2 minute read
COLUMN ONNO KLEYN
WWIJNKWALITEIT VERBETERT
Gelukkig hebben we nog wijn. De ultieme zelfkietelaar, zelfverwenner, zelftrooster, steun in bange dagen, gelukverspreider uit een fles. Tja, ik bedoel maar, we leven in taaie tijden. Ongekend, zonder precedent, veeg de kwalificaties maar bij elkaar. Aangaande dat virus klopt het. Maar aangaande de wijn ook! En waar het eerste negatief is, glimlacht het tweede ons blij toe. Wijn is namelijk beter dan ooit tevoren. Lekkerder, intenser, met meer laagjes in geur en smaak.

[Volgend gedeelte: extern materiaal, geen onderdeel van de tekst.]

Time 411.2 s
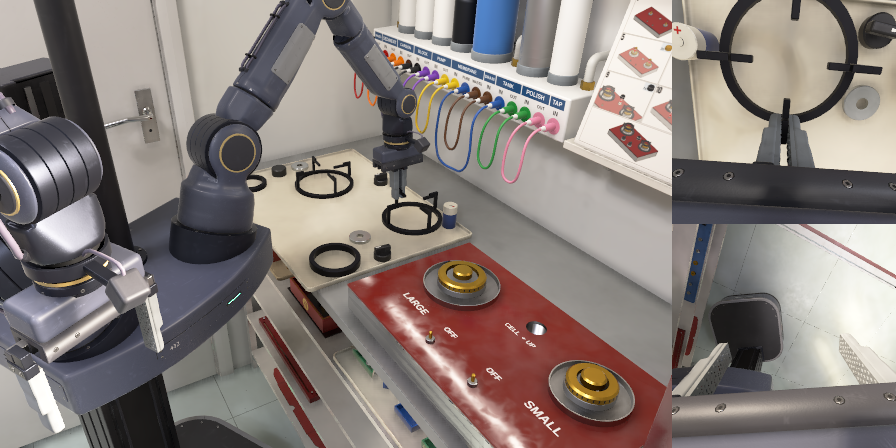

Goede wijn was er altijd al, zult u zeggen. Jazeker. Maar hij was schaars. Schaarser dan tegenwoordig. Allereerst hing alles af van het klimaat en meer specifiek van het weer. Dat doet het nog uiteraard. Er zijn nog altijd goede en rottige wijnjaren, per land verschillend, per streek, per gebiedje soms. Maar al sinds Louis Pasteur in 1857 aantoonde dat de vergisting van druivenmost veroorzaakt werd door gistcellen, is de kennis omtrent het fermenteringsproces van wijn gegroeid. Met als gevolg dat er veel meer opgevangen kan worden. En dan bedoel ik niet door het toevoegen van stoffen, hoewel dat ook gebeurt, wat wijnsteenzuur erbij bijvoorbeeld als de wijn te weinig fris dreigt te worden, maar door te spelen met de temperatuur bij de vergisting, door al dan niet de schilletjes extra in contact te brengen met de most, of door zuurstof door het fermenteringsvat te laten borrelen.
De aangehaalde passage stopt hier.